Databricks permissions setup:
Your Databricks service principal or user must have the required Unity Catalog privileges. Unity Catalog uses a hierarchical permission model where privileges granted at higher levels (catalog) automatically apply to lower levels (schemas and tables).
Understanding privilege inheritance:
Unity Catalog follows a hierarchical privilege model:
- Catalog-level privileges automatically grant access to all schemas and tables within that catalog
- Schema-level privileges automatically grant access to all tables within that schema
- You can grant privileges at any level depending on your security requirements
For detailed information on privilege inheritance, see Unity Catalog privilege inheritance in the Databricks documentation.

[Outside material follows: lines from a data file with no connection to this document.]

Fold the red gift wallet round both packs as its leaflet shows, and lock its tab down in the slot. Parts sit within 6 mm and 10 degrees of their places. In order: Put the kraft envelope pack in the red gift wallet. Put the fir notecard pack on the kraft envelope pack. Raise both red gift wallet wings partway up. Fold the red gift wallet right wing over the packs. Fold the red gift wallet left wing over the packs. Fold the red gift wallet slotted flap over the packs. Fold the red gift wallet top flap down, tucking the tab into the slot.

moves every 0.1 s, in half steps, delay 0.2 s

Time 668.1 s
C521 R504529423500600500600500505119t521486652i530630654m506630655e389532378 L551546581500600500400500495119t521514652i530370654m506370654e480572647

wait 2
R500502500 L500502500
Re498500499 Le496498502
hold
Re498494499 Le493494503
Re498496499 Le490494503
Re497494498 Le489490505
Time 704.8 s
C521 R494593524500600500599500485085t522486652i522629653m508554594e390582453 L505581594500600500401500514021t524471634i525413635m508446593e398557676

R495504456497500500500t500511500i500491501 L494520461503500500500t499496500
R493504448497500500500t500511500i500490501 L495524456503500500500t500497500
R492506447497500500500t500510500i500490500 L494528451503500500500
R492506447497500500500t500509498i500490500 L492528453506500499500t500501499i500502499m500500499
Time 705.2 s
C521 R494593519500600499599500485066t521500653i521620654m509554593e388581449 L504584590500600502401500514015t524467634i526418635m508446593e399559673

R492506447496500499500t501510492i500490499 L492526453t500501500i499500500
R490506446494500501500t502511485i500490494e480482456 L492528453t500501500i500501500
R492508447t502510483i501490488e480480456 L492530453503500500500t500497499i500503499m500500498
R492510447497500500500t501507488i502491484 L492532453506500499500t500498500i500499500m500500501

Simplified catalog-level grants (Recommended for testing):
Grant all privileges at the catalog level for broad access to all schemas and tables:
- Log in to your Databricks workspace.
- Navigate to Catalog in the left sidebar.
- Select your catalog, then click the Permissions tab.
- Click Grant and add your service principal or user.
- Assign the following privileges at the catalog level:
- USE CATALOG - Access to the catalog and all its schemas
- USE SCHEMA - Access to all schemas within the catalog
- SELECT - Read data from all tables in all schemas
- EXTERNAL USE SCHEMA - Access all schemas with external storage locations (required if using external storage)
Granular multi-level grants (Recommended for production):
For fine-grained access control, grant privileges at specific levels:
Catalog level:
1. Navigate to **Catalog** → **Select your catalog** → **Permissions** tab**.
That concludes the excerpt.